There’s a weird phenomenon I’ve noticed again and again in tech companies. Tell me if this sounds familiar:
When a team needs a specific feature, the first reflex is to do a quick Google or GitHub search. They’ll grab some open source library, often maintained by people they’ve never heard of. Maybe it’s even a brand-new project with just a handful of stars. No problem! If it works, it gets the job done, quickly and for free.
But here’s the paradox: If the exact same feature is available in an open source project maintained by an employee, suddenly people get suspicious.
“Wait… but will it be maintained?” “Can we really trust that code?”
Somehow, grabbing random code from an unknown maintainer is fine, but grabbing code written by your colleague is treated as risky. Why? Let’s dig into the psychology behind this.
The psychology at play
1. Social proof beats personal proof
If a library has stars, downloads, or other companies using it, it feels “validated by the crowd.” That’s a safety net. If we use Alice’s library (Alice being our colleague), there’s no crowd. If something goes wrong, it feels like our decision alone, and that’s scary.
2. Blame avoidance
This one is very human: if a popular external library breaks, nobody gets blamed. “Hey, everyone was using it!” But if Alice’s library breaks, the person who pushed for it will get the blame. Better to be boring and safe than smart and exposed.

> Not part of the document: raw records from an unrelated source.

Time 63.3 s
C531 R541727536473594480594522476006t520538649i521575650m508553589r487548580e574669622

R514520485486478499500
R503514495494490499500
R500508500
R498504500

3. Conflict-of-interest reflex
Even if Alice isn’t trying to promote herself, the situation looks like self-promotion. That tiny perception of “self-interest” triggers extra skepticism. With strangers, there’s no such suspicion.

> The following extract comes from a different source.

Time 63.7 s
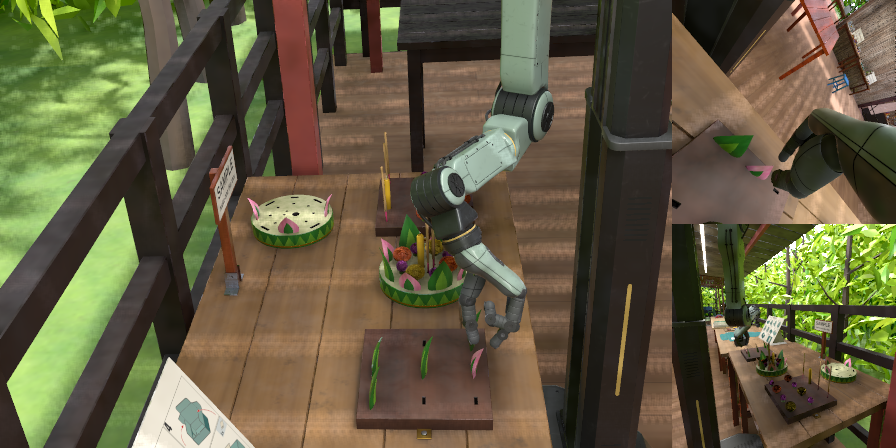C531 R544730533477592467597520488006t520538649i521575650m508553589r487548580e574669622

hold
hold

4. The “prophet without honor” effect
We know our colleagues too well. We’ve seen their messy commits, their coffee-fuelled late-night hacks.
Strangers online, on the other hand, get the halo effect of a clean README and a nice logo.
5. The vivid bus factor
Many external libraries are actually one-person projects. But that risk feels abstract. With Alice, it’s vivid and concrete: “If she leaves the company, we’re doomed.” Concrete risks feel bigger than abstract ones.
6. Process mismatch
Company processes usually distinguish between:
- external open source,
- and internal code.
A colleague’s open source sits in a gray zone between the two. Anything that doesn’t fit neatly into a process is automatically treated as suspicious.
Why it matters
This little psychological quirk has real consequences:
- Good code gets ignored. Employees may build useful libraries, but the company re-implements the same thing instead.
- Wasted energy. People prefer to adopt stranger code than trust someone they actually know.
- Morale hit. If you’re the maintainer, it feels like your work isn’t trusted.
- Security irony. Sometimes we reject a package whose maintainer sits three desks away, yet happily depend on a random stranger across the internet.
How to fix it
I don’t think there’s a silver bullet, but there are a few practical ways to reduce this weird bias:
- Apply the same criteria to all libraries. Judge both external and internal open source on things like tests, release cadence, docs, security policies… not on who wrote it.
- Move projects into neutral spaces. Put the repo in a GitHub org instead of a personal account. Add multiple maintainers. Write down a governance doc. This makes it feel less “personal.”
- Frame it the right way. When proposing it, don’t say “This is my project”. Say “This is an open source library with X features, and I happen to contribute to it.”
Final thoughts
The funny thing is: employees often maintain their projects because they love them, not because the company asked them to. That’s often a strong guarantee of long-term care.
So maybe the next time a colleague suggests a library they maintain, we should pause, notice our psychological reflexes, and give it the same fair evaluation we’d give any other open source. Who knows; it might just be the best option.